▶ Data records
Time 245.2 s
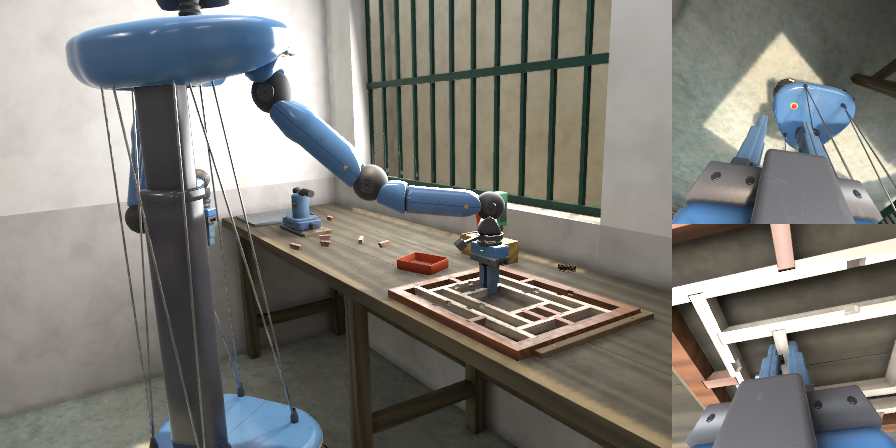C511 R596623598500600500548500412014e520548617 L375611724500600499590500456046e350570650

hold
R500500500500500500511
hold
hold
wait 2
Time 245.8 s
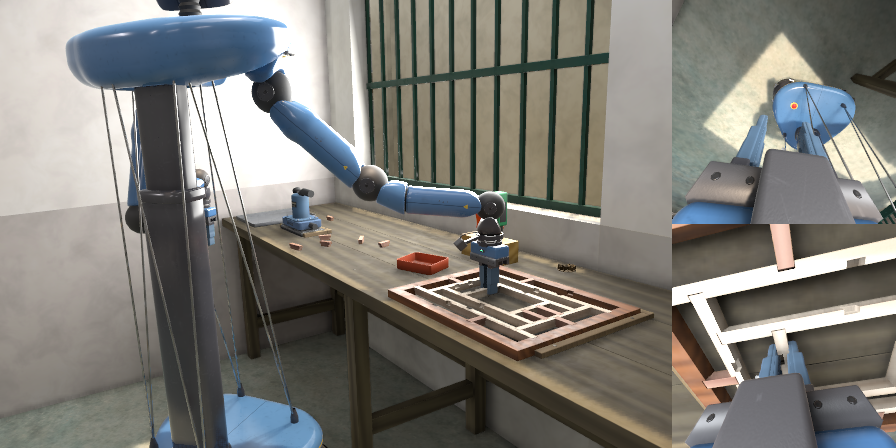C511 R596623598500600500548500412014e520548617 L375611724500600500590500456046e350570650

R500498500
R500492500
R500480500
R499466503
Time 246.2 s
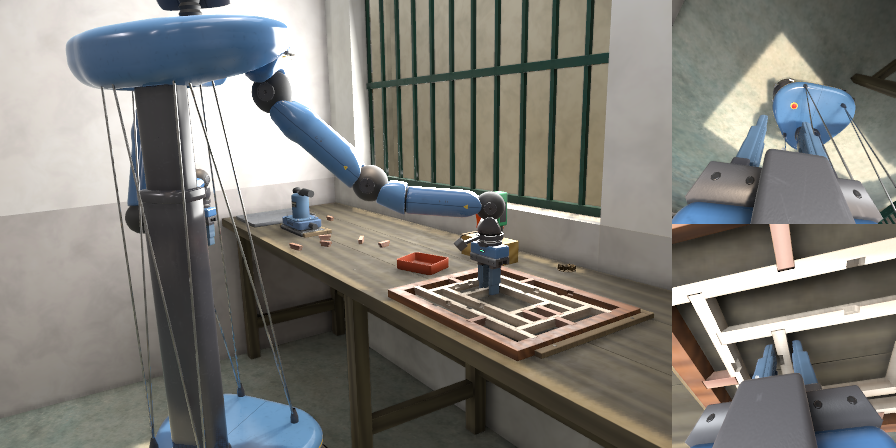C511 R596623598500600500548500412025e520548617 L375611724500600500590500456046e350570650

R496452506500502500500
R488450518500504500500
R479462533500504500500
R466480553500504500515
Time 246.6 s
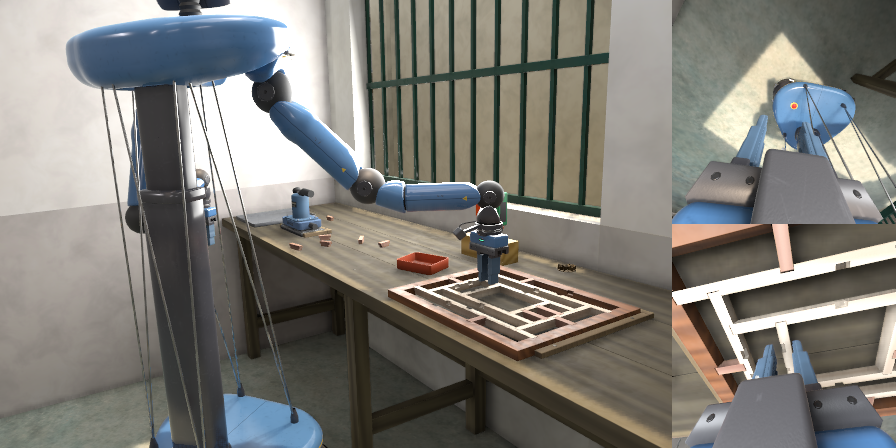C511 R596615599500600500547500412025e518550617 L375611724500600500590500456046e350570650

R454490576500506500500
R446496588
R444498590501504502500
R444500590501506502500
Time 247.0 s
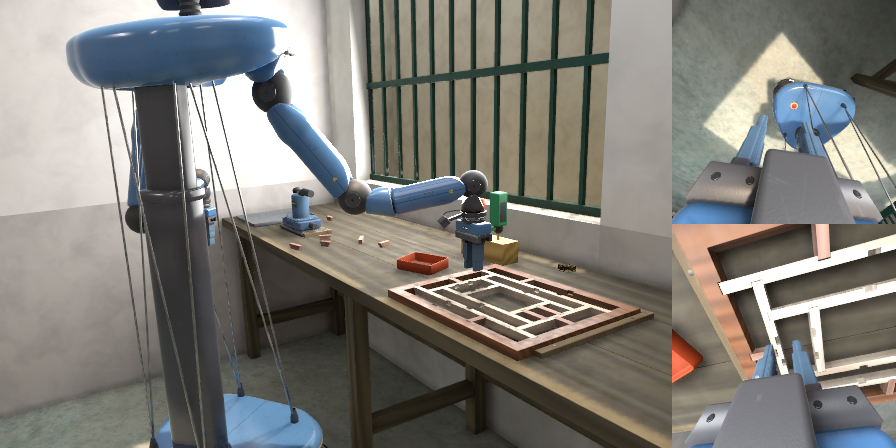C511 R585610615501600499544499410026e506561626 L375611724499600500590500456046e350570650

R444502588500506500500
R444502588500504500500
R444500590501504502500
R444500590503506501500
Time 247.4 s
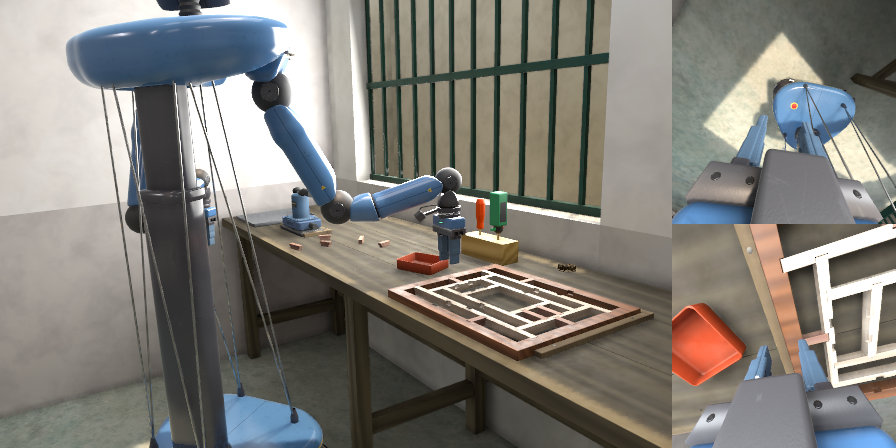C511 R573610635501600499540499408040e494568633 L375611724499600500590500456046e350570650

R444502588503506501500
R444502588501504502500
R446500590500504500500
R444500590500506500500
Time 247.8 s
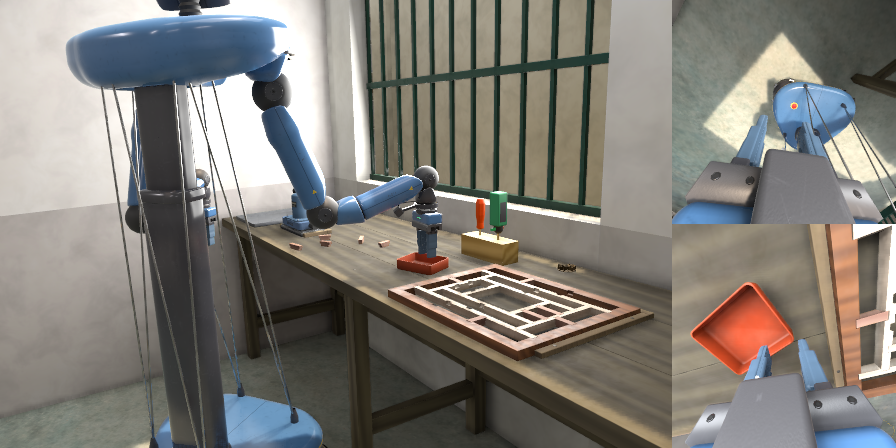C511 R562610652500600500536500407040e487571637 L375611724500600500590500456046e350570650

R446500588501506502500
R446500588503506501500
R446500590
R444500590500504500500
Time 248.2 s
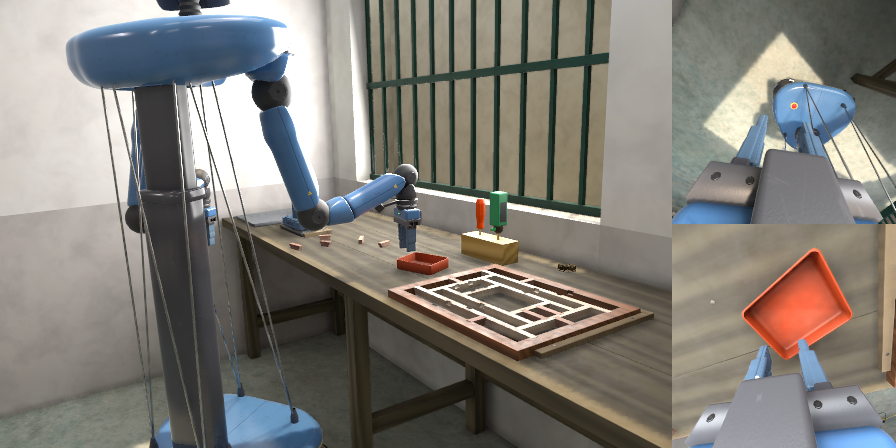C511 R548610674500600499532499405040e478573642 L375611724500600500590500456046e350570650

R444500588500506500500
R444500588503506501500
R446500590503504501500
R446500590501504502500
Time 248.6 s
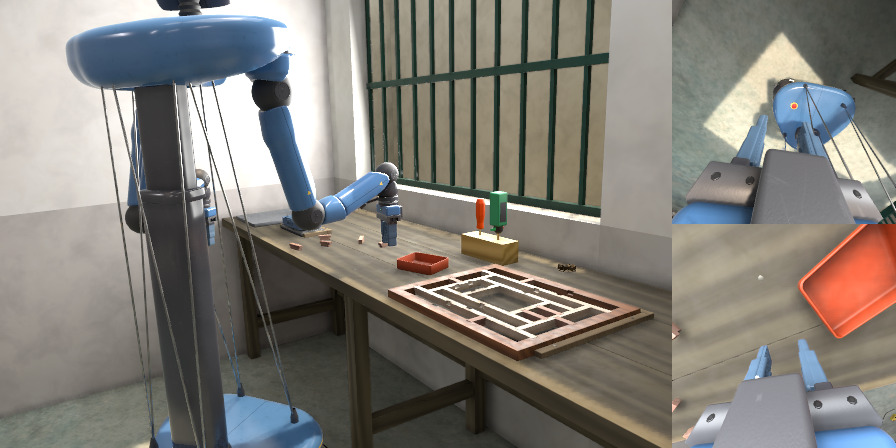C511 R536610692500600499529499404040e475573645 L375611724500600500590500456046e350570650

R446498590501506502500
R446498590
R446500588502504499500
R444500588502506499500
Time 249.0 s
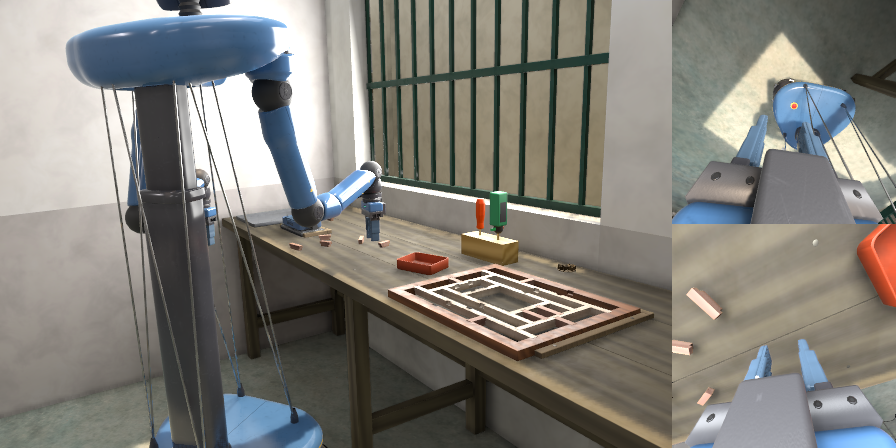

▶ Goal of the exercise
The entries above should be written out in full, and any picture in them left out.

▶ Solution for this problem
Time 245.2 s
C511 R596623598500600500548500412014e520548617 L375611724500600499590500456046e350570650

hold
R500500500500500500511
hold
hold
wait 2
Time 245.8 s
C511 R596623598500600500548500412014e520548617 L375611724500600500590500456046e350570650

R500498500
R500492500
R500480500
R499466503
Time 246.2 s
C511 R596623598500600500548500412025e520548617 L375611724500600500590500456046e350570650

R496452506500502500500
R488450518500504500500
R479462533500504500500
R466480553500504500515
Time 246.6 s
C511 R596615599500600500547500412025e518550617 L375611724500600500590500456046e350570650

R454490576500506500500
R446496588
R444498590501504502500
R444500590501506502500
Time 247.0 s
C511 R585610615501600499544499410026e506561626 L375611724499600500590500456046e350570650

R444502588500506500500
R444502588500504500500
R444500590501504502500
R444500590503506501500
Time 247.4 s
C511 R573610635501600499540499408040e494568633 L375611724499600500590500456046e350570650

R444502588503506501500
R444502588501504502500
R446500590500504500500
R444500590500506500500
Time 247.8 s
C511 R562610652500600500536500407040e487571637 L375611724500600500590500456046e350570650

R446500588501506502500
R446500588503506501500
R446500590
R444500590500504500500
Time 248.2 s
C511 R548610674500600499532499405040e478573642 L375611724500600500590500456046e350570650

R444500588500506500500
R444500588503506501500
R446500590503504501500
R446500590501504502500
Time 248.6 s
C511 R536610692500600499529499404040e475573645 L375611724500600500590500456046e350570650

R446498590501506502500
R446498590
R446500588502504499500
R444500588502506499500
Time 249.0 s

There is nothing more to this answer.